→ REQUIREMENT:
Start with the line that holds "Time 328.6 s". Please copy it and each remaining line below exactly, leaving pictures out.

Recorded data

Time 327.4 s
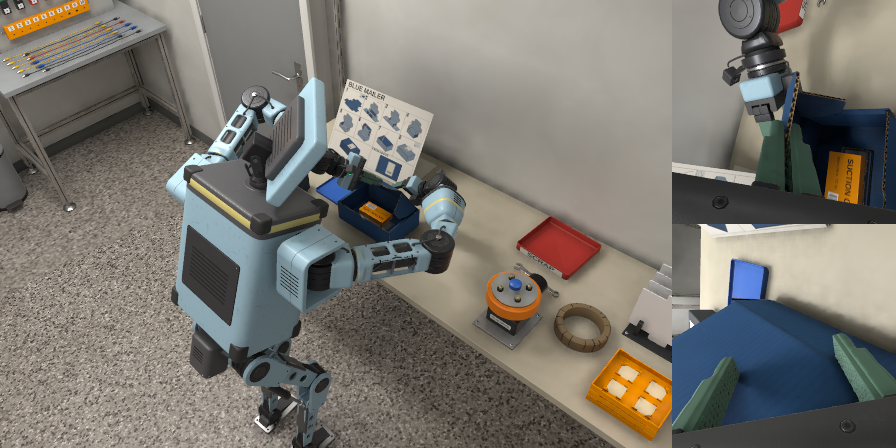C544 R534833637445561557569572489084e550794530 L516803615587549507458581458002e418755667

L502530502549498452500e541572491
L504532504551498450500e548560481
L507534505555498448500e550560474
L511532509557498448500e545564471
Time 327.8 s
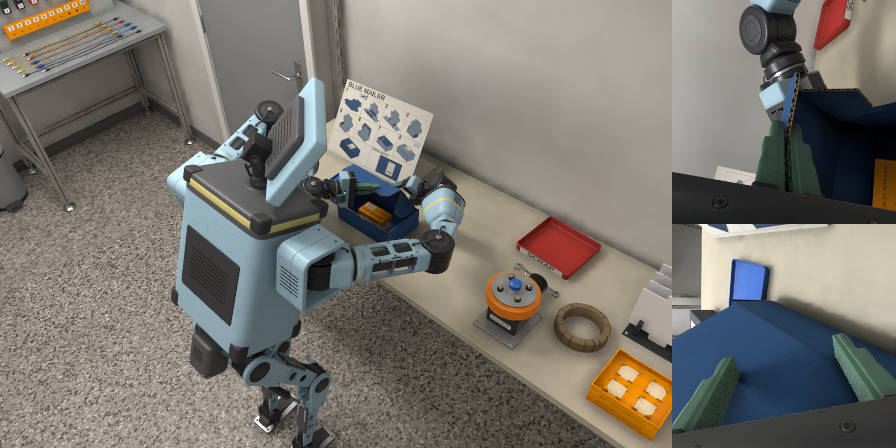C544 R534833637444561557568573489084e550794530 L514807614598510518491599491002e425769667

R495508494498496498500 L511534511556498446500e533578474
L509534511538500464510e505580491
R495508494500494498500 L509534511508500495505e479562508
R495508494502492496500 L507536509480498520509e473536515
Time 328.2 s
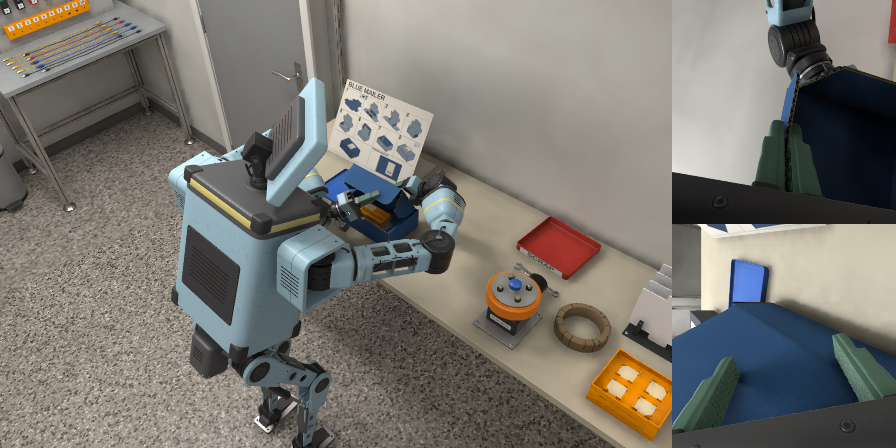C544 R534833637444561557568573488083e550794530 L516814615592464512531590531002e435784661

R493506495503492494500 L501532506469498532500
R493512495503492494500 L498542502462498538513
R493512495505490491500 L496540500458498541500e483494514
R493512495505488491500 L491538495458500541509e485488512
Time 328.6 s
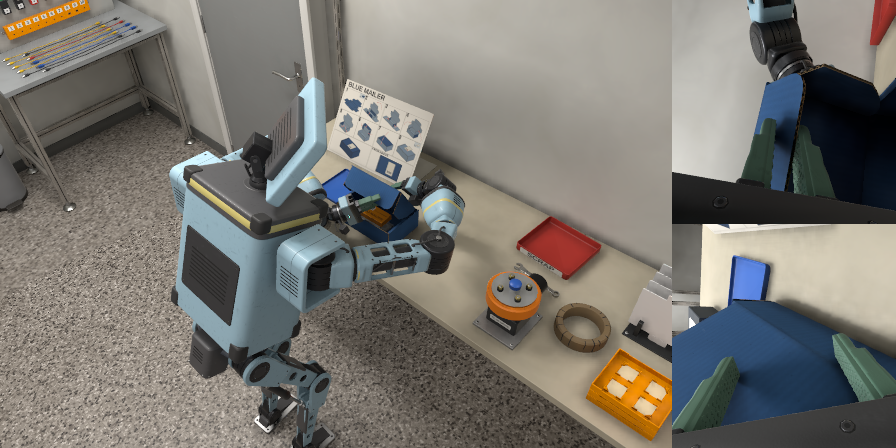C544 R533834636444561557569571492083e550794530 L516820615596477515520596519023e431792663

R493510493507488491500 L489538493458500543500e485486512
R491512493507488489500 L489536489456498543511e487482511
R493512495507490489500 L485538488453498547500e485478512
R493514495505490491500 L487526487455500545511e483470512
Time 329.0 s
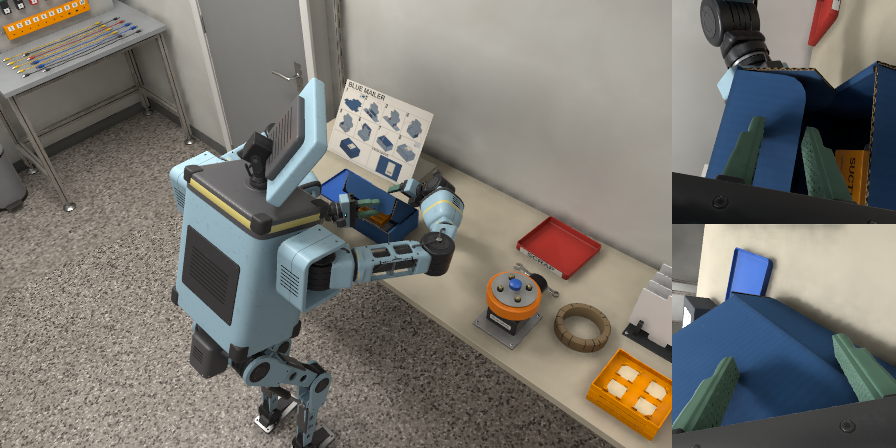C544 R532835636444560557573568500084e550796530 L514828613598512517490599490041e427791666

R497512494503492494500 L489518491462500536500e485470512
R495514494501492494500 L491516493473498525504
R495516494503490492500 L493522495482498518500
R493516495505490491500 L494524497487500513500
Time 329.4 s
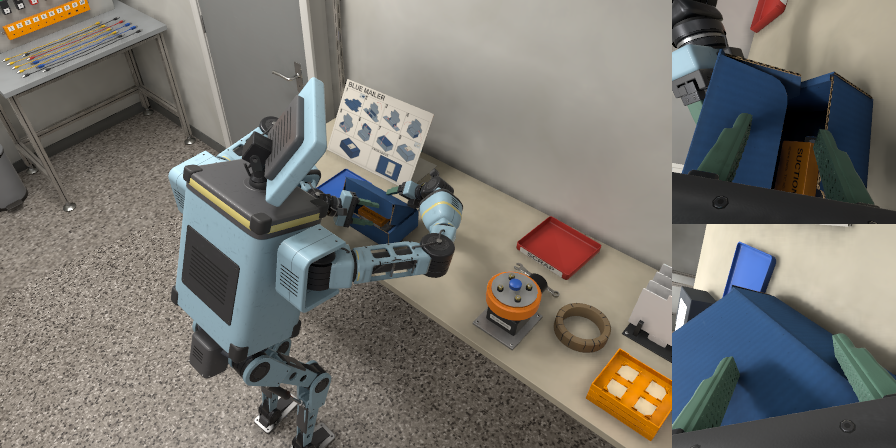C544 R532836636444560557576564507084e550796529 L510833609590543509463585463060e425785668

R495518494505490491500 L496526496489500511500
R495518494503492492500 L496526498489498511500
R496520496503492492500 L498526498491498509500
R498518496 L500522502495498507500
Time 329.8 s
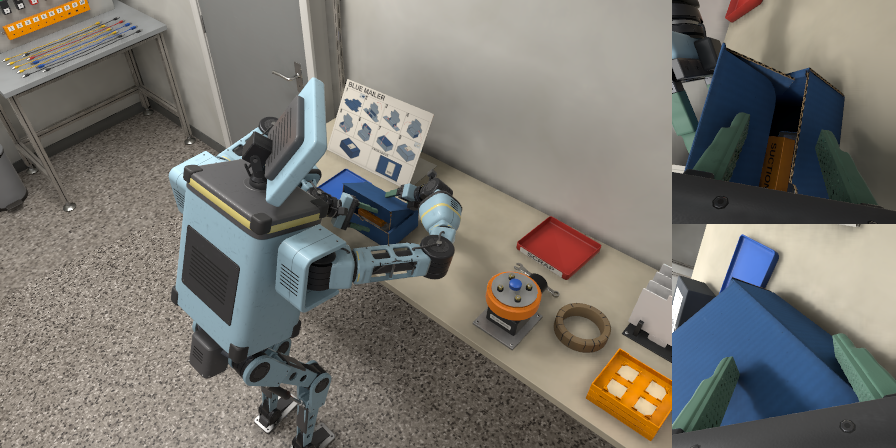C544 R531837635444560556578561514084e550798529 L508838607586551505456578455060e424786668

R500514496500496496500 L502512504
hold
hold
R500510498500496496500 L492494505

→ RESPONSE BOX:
Time 328.6 s
C544 R533834636444561557569571492083e550794530 L516820615596477515520596519023e431792663

R493510493507488491500 L489538493458500543500e485486512
R491512493507488489500 L489536489456498543511e487482511
R493512495507490489500 L485538488453498547500e485478512
R493514495505490491500 L487526487455500545511e483470512
Time 329.0 s
C544 R532835636444560557573568500084e550796530 L514828613598512517490599490041e427791666

R497512494503492494500 L489518491462500536500e485470512
R495514494501492494500 L491516493473498525504
R495516494503490492500 L493522495482498518500
R493516495505490491500 L494524497487500513500
Time 329.4 s
C544 R532836636444560557576564507084e550796529 L510833609590543509463585463060e425785668

R495518494505490491500 L496526496489500511500
R495518494503492492500 L496526498489498511500
R496520496503492492500 L498526498491498509500
R498518496 L500522502495498507500
Time 329.8 s
C544 R531837635444560556578561514084e550798529 L508838607586551505456578455060e424786668

R500514496500496496500 L502512504
hold
hold
R500510498500496496500 L492494505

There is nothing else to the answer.